How long does One-Pot Lemon Herb Chicken & Vegetable Stew take to make?

Total time is about 50 minutes (15 min prep + 35 min cook). Most home cooks find this fits comfortably into a weeknight; double the batch on Sunday for two dinners.

How do I store leftover One-Pot Lemon Herb Chicken & Vegetable Stew?

Cool to room temperature within 2 hours, then store in an airtight container in the fridge for up to 4 days. Reheat covered in a 350°F oven for 10-12 minutes, or microwave at 70% power in 60-second bursts to keep olive oil from drying out.

Can I substitute ingredients in One-Pot Lemon Herb Chicken & Vegetable Stew?

Yes — most ingredients in this recipe have flexible swaps. For oil, use any neutral high-smoke-point oil (avocado, grapeseed, refined coconut). For aromatics, dried herbs at ⅓ the volume of fresh work in a pinch. The full ingredient list is shoppable on Instacart so you can see substitutes in real time.

How do I scale One-Pot Lemon Herb Chicken & Vegetable Stew for a different number of people?

The recipe is written for 6 servings.
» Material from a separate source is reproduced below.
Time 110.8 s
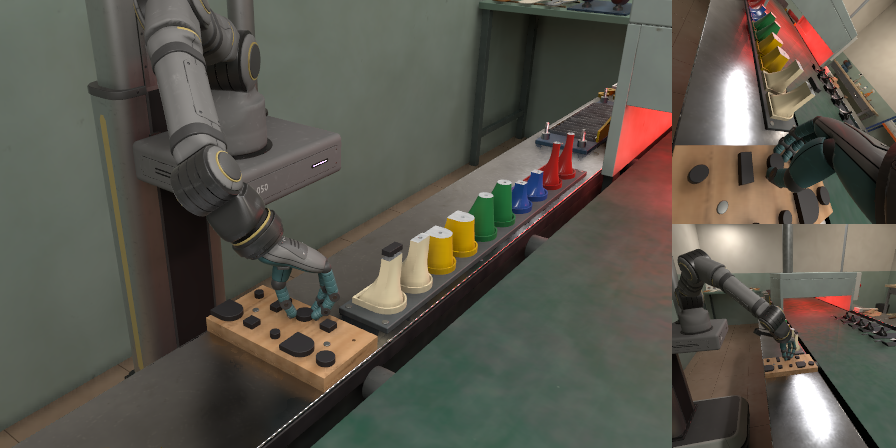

Multiply each ingredient by (your serving target / 6). Cook time stays roughly the same up to 2x; for 3-4x batches, switch from a skillet to a sheet pan or stockpot so the food isn't crowded — overcrowding steams instead of browns.

What goes well with One-Pot Lemon Herb Chicken & Vegetable Stew?

American one pot like this pair well with a simple grain (rice, couscous, or crusty bread), a quick salad with acid (lemon vinaigrette, pickled onions), and a pan sauce or yogurt-based dip. Tap "Plan a meal with the AI" to get specific side suggestions.